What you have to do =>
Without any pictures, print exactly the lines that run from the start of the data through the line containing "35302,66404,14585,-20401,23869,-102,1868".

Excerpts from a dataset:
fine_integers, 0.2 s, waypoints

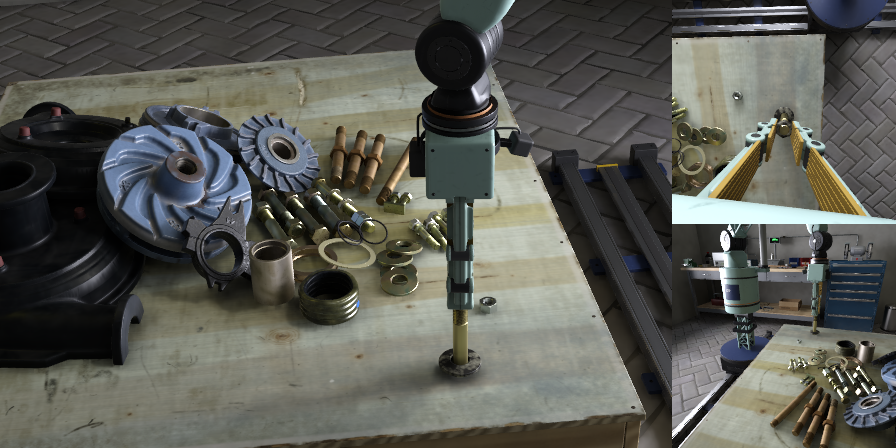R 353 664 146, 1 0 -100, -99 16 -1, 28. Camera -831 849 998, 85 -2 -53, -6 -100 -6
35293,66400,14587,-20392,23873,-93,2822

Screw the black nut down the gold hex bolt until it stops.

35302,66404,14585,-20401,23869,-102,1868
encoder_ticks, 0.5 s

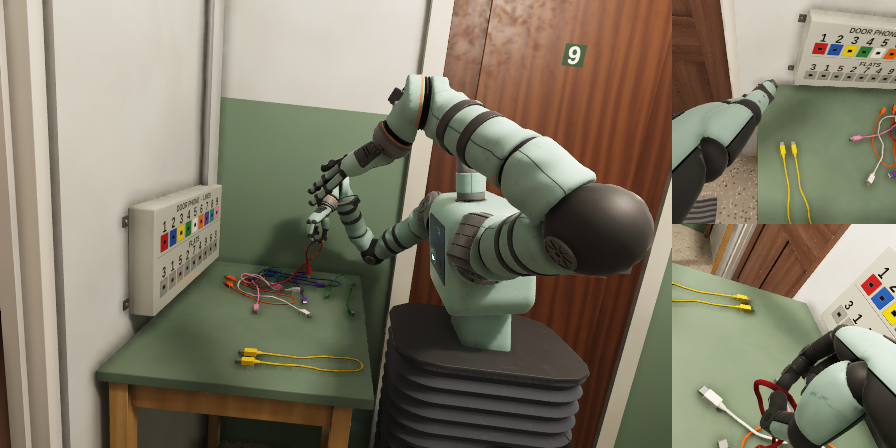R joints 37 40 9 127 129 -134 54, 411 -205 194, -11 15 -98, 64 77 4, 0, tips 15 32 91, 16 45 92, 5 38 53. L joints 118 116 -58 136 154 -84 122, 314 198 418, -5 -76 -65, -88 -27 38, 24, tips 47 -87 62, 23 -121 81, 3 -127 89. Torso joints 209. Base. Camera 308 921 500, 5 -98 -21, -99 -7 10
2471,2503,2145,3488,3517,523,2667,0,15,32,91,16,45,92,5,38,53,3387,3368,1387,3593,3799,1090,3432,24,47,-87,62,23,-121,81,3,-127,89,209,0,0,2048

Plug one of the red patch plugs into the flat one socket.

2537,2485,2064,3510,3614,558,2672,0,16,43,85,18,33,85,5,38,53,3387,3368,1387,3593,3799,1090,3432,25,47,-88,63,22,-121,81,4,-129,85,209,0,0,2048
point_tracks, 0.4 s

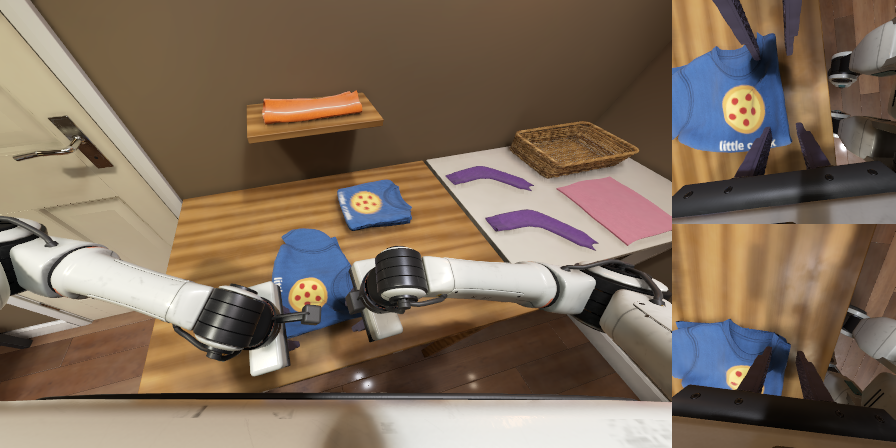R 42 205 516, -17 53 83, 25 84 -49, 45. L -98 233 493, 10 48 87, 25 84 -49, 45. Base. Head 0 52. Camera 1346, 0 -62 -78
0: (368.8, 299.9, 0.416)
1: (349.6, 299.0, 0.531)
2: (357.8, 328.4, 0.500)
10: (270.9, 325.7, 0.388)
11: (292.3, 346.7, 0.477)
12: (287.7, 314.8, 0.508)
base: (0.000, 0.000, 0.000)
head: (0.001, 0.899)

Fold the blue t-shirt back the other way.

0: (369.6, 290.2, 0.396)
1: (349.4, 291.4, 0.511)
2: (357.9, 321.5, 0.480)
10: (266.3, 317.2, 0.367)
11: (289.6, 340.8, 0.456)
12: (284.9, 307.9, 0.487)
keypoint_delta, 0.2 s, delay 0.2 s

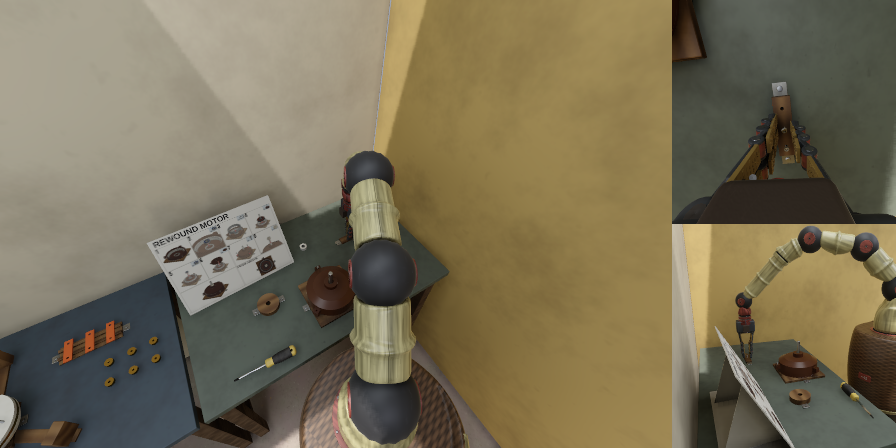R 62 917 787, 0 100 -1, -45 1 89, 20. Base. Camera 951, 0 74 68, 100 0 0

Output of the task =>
fine_integers, 0.2 s, waypoints

R 353 664 146, 1 0 -100, -99 16 -1, 28. Camera -831 849 998, 85 -2 -53, -6 -100 -6
35293,66400,14587,-20392,23873,-93,2822

Screw the black nut down the gold hex bolt until it stops.

35302,66404,14585,-20401,23869,-102,1868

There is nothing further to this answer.